The prescription for what ails us is as simple as it is hard: Those who hold to the traditional view of conservatism in my country need to stand up, and speak up — for the record and for history.

For those running for office — don’t share the campaign stage with someone who taunts, derides and utters falsehoods about your colleagues and your countrymen and women. If you find yourself there on that stage, don’t join in, clap along, or simply look at the floor when the audience chants “Lock Her Up,” or “Send Them Back.” Push back. Step off the stage if you have to. This is not what you signed up for. Forget the political consequences. Trust me, you can go elsewhere for a job, but you cannot go elsewhere for a soul.

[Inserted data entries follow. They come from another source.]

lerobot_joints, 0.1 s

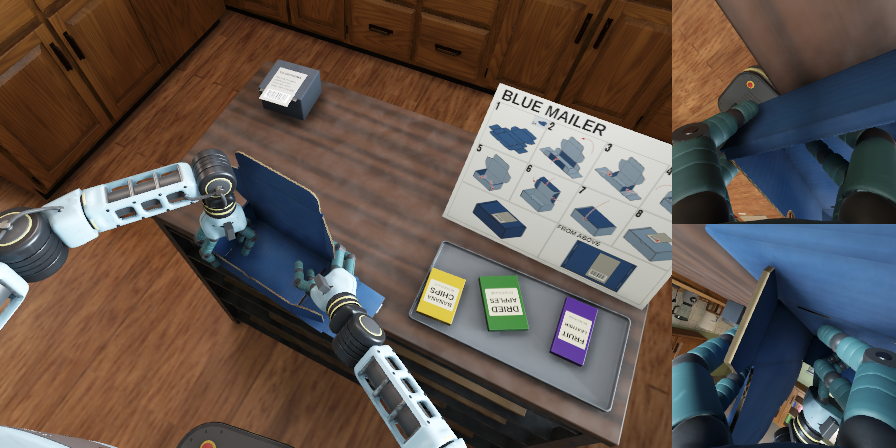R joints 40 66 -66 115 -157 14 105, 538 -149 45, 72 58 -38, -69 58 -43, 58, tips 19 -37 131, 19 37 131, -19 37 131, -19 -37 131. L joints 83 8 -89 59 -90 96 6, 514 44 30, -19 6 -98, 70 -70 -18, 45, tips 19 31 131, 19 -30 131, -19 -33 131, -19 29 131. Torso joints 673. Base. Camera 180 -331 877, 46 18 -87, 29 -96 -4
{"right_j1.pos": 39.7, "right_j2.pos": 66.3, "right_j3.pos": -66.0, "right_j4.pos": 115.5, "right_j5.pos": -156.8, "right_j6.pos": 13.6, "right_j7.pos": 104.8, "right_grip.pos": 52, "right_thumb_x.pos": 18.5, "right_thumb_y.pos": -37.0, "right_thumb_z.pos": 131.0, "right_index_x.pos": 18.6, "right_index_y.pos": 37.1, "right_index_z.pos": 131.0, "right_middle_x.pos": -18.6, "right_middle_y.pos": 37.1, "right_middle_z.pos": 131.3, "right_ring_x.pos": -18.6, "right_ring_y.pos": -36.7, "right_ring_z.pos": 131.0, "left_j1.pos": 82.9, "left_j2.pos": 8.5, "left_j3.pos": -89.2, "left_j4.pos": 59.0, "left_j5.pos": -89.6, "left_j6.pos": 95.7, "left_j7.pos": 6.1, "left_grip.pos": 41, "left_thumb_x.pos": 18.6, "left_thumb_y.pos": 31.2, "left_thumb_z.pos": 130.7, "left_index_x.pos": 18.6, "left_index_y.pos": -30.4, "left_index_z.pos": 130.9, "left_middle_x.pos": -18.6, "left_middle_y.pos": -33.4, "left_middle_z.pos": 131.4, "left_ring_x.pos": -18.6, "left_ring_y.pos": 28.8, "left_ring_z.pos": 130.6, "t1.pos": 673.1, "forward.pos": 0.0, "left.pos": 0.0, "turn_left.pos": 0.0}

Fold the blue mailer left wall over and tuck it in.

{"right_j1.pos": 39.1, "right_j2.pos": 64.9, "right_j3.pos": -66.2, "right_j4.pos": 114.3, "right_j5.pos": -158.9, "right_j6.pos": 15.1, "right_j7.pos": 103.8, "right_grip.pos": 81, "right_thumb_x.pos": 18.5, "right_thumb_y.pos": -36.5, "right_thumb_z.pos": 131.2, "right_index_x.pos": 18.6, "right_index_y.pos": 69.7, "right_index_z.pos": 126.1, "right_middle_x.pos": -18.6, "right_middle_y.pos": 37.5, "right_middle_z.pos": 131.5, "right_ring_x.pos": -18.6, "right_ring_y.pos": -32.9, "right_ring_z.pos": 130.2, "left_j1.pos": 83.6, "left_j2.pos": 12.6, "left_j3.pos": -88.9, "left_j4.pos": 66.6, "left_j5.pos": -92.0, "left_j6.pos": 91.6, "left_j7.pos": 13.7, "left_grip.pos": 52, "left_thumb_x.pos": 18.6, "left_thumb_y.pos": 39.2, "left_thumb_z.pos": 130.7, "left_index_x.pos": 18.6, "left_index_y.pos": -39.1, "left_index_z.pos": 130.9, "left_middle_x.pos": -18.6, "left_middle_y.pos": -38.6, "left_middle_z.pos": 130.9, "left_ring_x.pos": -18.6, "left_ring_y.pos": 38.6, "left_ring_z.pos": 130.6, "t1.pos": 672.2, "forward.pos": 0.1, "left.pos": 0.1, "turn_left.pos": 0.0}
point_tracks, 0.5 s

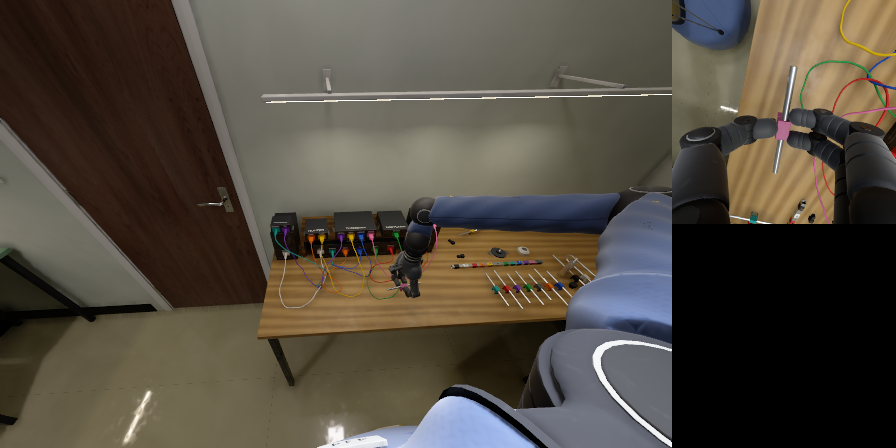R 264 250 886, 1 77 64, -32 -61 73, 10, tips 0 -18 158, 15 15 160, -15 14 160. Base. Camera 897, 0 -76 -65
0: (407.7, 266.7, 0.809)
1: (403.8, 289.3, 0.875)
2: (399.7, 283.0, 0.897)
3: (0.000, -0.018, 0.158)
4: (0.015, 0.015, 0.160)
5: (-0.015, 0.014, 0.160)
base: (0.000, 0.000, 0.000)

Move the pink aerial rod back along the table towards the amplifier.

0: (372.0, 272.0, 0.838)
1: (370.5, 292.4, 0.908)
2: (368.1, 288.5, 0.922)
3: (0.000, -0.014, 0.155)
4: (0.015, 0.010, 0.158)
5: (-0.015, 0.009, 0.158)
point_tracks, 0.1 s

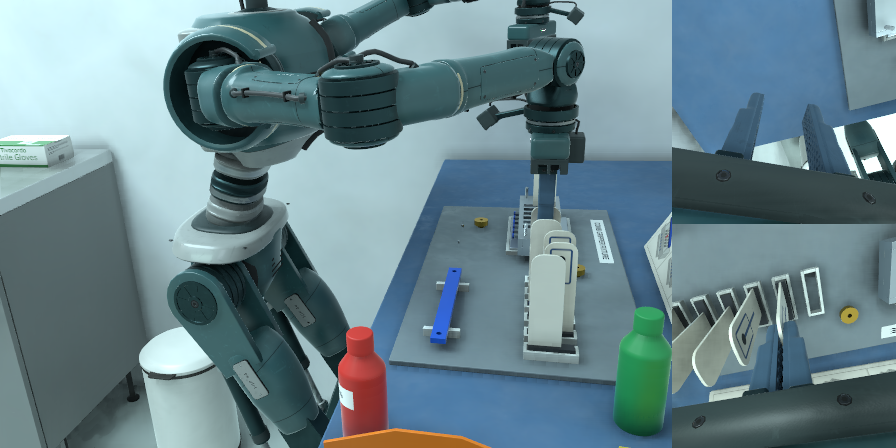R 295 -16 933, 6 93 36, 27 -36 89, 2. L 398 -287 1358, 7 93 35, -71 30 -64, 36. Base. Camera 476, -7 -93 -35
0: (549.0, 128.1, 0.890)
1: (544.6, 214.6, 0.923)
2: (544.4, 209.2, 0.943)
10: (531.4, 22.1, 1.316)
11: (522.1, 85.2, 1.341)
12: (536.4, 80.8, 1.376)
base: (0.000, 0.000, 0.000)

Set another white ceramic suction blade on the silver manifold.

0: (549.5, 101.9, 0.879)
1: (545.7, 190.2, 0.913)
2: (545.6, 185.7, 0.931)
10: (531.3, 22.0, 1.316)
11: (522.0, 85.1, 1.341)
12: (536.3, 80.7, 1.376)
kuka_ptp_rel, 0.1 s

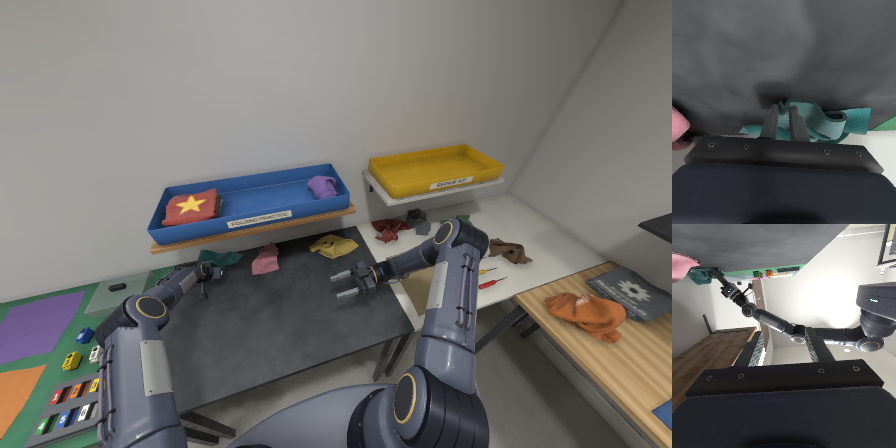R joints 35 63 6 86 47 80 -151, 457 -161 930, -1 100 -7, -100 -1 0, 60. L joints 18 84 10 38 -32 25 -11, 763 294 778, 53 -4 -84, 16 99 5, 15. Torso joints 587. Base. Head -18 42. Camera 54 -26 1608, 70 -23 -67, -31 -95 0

One thing is certain, we in America have a lot to learn from some of the conservatives next door in the United Kingdom, who have not been afraid to come to the defense of principle and country over party and position.

In a thousand years, what will they make of our time? Was this the fulcrum moment when self-government faltered and vanished, when diverse democratic systems broke apart? Or will we have turned back the vandals, and, having glimpsed the abyss, recommitted ourselves to these extraordinary experiments in democracy?

There is only one choice, really.

In the sweep of history, we Americans, after fighting our war of independence, survived a war between ourselves and managed to create a more perfect union. We ensured universal suffrage and ended up on the right side of the civil rights movement. It’s still not perfect union, but we always seem to be headed in the right direction. As Winston Churchill famously opined, Americans can be counted on to do the right thing after exhausting all alternatives.

It is my hope, and my belief that this fever of rancor and discord in my country will eventually break. That this unhappy sojourn into unfamiliar territory will be brief and anomalous. That we will return to ourselves once more, because good men and women ultimately heed the Burkean plea to stand and be counted. And the sooner the better.

Thank you for this privilege of Honorary Patronage, and thank you for having me here today.